At a second gesture from Robur the suspensory helices revolved at a speed that can only be compared to that of a siren in acoustical experiments. Their f-r-r-r-r rose nearly an octave in the scale of sound, diminishing gradually in intensity as the air became more rarified, and the machine rose vertically, like a lark singing his song in space.
“Master! Master!” shouted Frycollin. “See that it doesn't break!”
A smile of disdain was Robur's only reply. In a few minutes the Albatross had attained the height of 8,700 feet, and extended the range of vision by seventy miles, the barometer having fallen 480 millimeters.
Then the Albatross descended. The diminution of the pressure in high altitudes leads to the diminution of oxygen in the air, and consequently in the blood. This has been the cause of several serious accidents which have happened to aeronauts, and Robur saw no reason to run any risk.
The Albatross thus returned to the height she seemed to prefer, and her propellers beginning again, drove her off to the southwest.
“Now, sirs, if that is what you wanted you can reply.” Then, leaning over the rail, he remained absorbed in contemplation.
When he raised his head the president and secretary of the Weldon Institute stood by his side.
“Engineer Robur,” said Uncle Prudent, in vain endeavoring to control himself, “we have nothing to ask about what you seem to believe, but we wish to ask you a question which we think you would do well to answer.”
“Speak.”
“By what right did you attack us in Philadelphia in Fairmount Park?

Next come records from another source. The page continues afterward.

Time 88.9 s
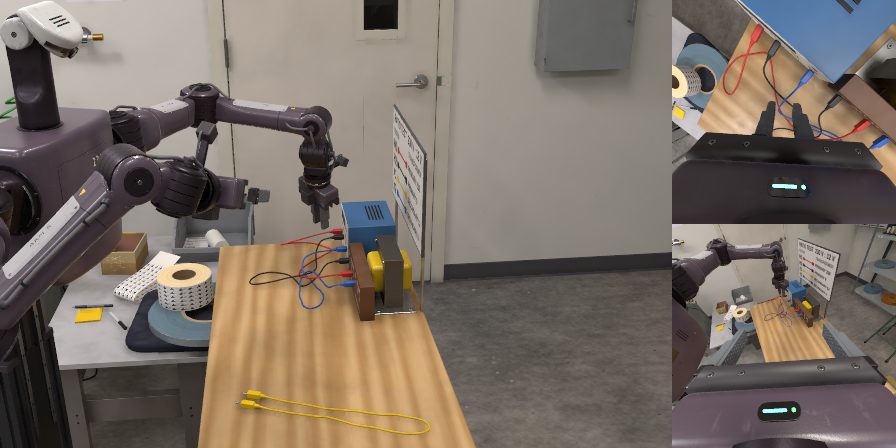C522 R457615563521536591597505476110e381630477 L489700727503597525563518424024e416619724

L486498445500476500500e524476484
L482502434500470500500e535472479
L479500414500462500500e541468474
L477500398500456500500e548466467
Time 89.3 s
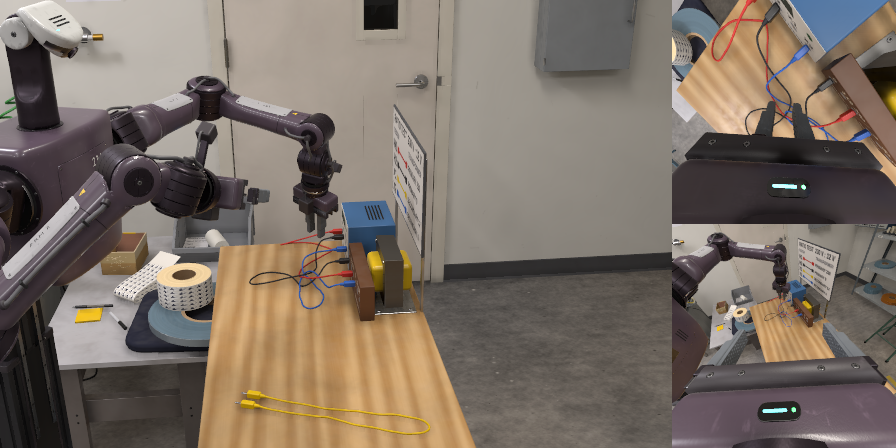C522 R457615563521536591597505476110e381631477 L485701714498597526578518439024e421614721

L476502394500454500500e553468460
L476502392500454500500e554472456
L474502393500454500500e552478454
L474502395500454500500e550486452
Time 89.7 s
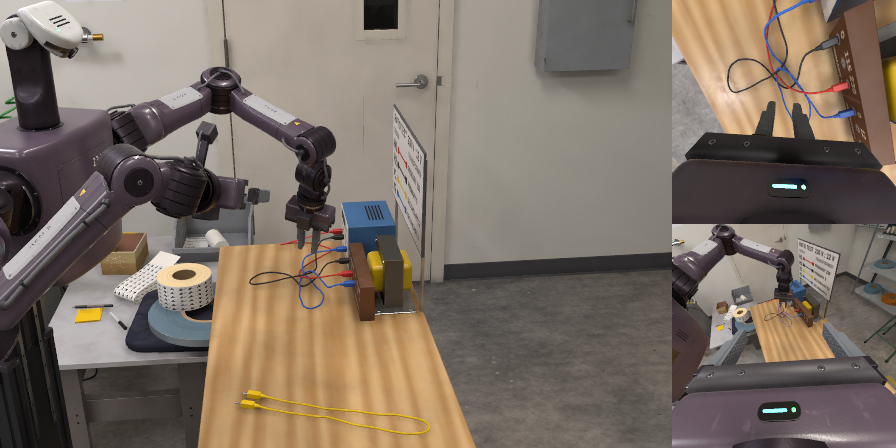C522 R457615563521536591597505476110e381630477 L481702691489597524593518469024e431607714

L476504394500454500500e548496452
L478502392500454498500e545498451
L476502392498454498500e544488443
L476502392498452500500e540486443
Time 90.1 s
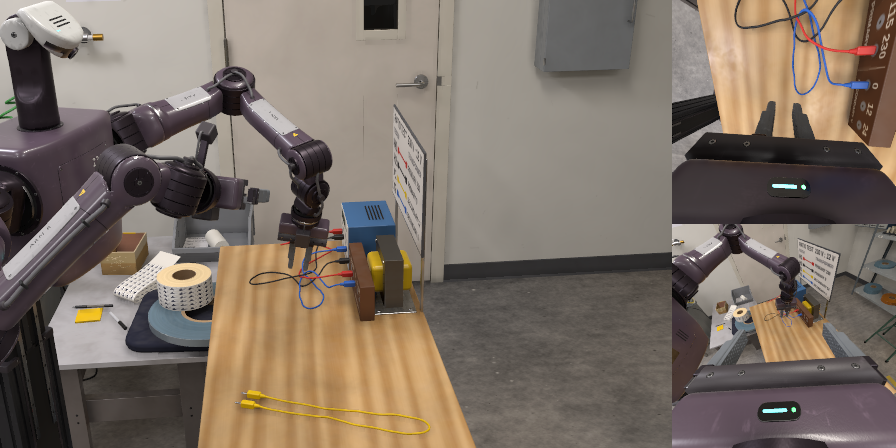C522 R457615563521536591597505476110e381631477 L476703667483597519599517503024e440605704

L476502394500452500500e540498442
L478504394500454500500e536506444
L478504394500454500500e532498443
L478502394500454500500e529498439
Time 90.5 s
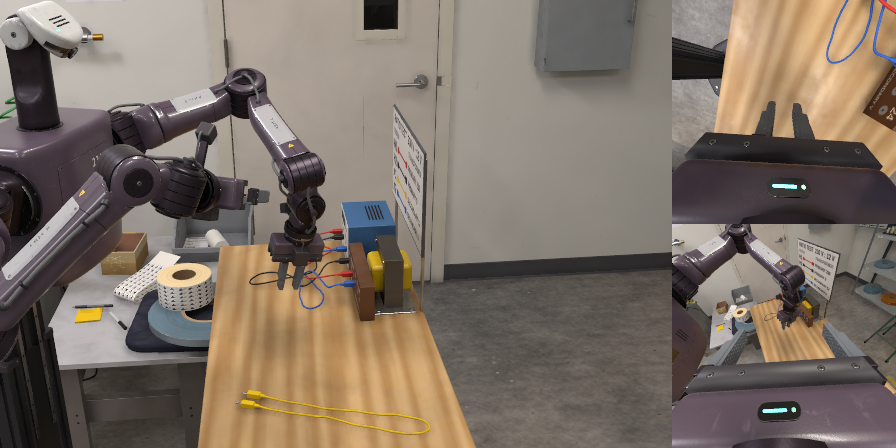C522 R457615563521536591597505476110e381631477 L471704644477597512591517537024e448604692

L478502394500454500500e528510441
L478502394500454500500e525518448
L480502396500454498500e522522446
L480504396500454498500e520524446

By what right did you shut us up in that prison? By what right have you brought us against our will on board this flying machine?”

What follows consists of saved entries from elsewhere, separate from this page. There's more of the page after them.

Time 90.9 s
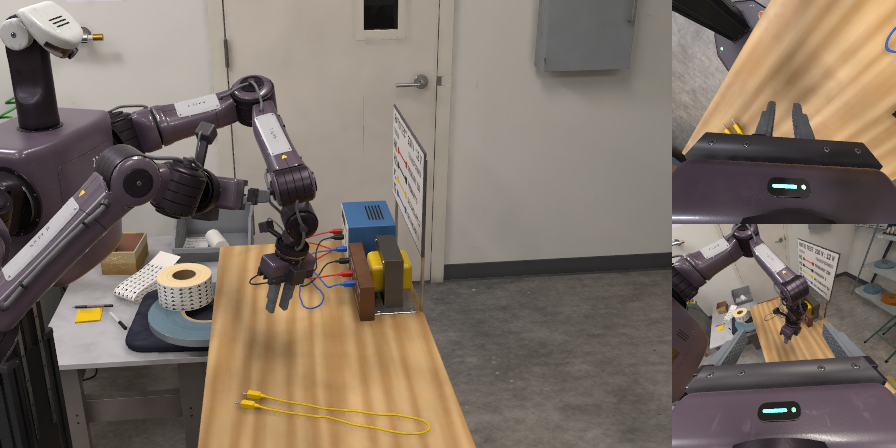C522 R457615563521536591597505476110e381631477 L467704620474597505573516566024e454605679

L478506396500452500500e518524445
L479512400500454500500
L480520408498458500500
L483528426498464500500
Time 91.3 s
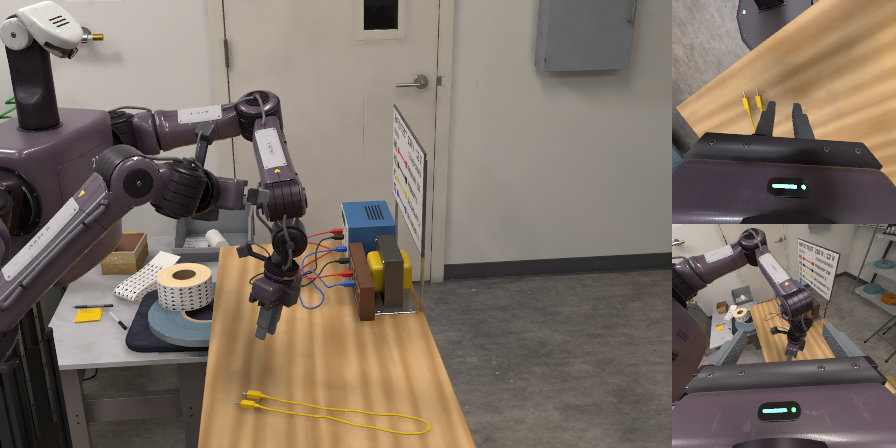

“And by what right, Messieurs Balloonists, did you insult and threaten me in your club in such a way that I am astonished I came out of it alive?”

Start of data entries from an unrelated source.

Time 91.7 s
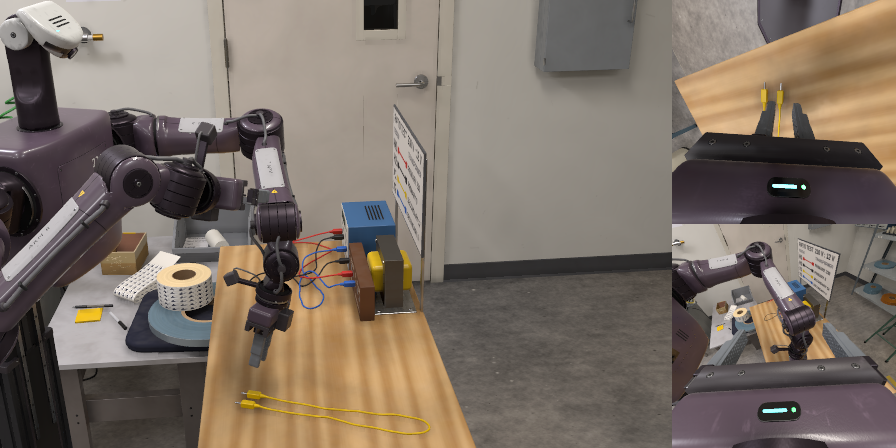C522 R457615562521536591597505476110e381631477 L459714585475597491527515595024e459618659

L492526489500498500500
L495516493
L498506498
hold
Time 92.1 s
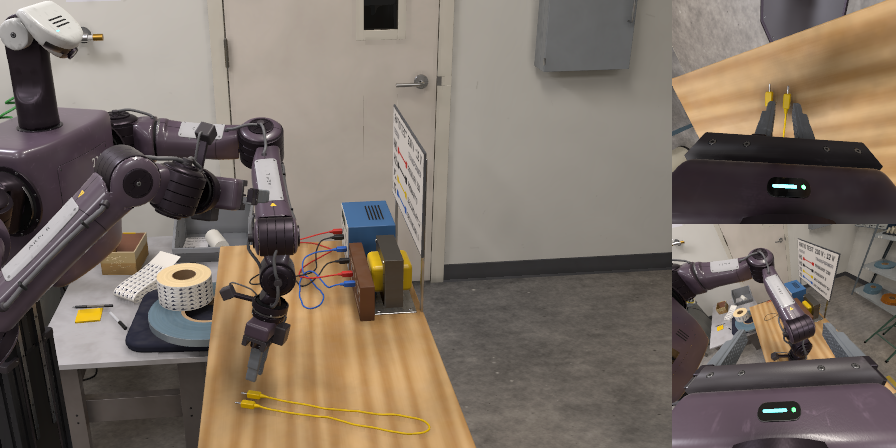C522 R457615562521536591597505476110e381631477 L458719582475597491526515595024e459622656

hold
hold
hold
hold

“To ask is not to answer,” said Phil Evans, “and I repeat, by what right?”
“Do you wish to know?”
“If you please.”
“Well, by the right of the strongest!”
“That is cynical.”
“But it is true.”
“And for how long, citizen engineer,” asked Uncle Prudent, who was nearly exploding, “for how long do you intend to exercise that right?”
“How can you?” said Robur, ironically, “how can you ask me such a question when you have only to cast down your eyes to enjoy a spectacle unparalleled in the world?”
The Albatross was then sweeping across the immense expanse of Lake Ontario. She had just crossed the country so poetically described by Cooper. Then she followed the southern shore and headed for the celebrated river which pours into it the waters of Lake Erie, breaking them to powder in its cataracts.
In an instant a majestic sound, a roar as of the tempest, mounted towards them and, as if a humid fog had been projected into the air, the atmosphere sensibly freshened. Below were the liquid masses. They seemed like an enormous flowing sheet of crystal amid a thousand rainbows due to refraction as it decomposed the solar rays. The sight was sublime.
Before the falls a foot-bridge, stretching like a thread, united one bank to the other. Three miles below was a suspension-bridge, across which a train was crawling from the Canadian to the American bank.
“The falls of Niagara!” exclaimed Phil Evans. And as the exclamation escaped him, Uncle Prudent was doing all could do to admire nothing of these wonders.
A minute afterwards the Albatross had crossed the river which separates the United States from Canada, and was flying over the vast territories of the West.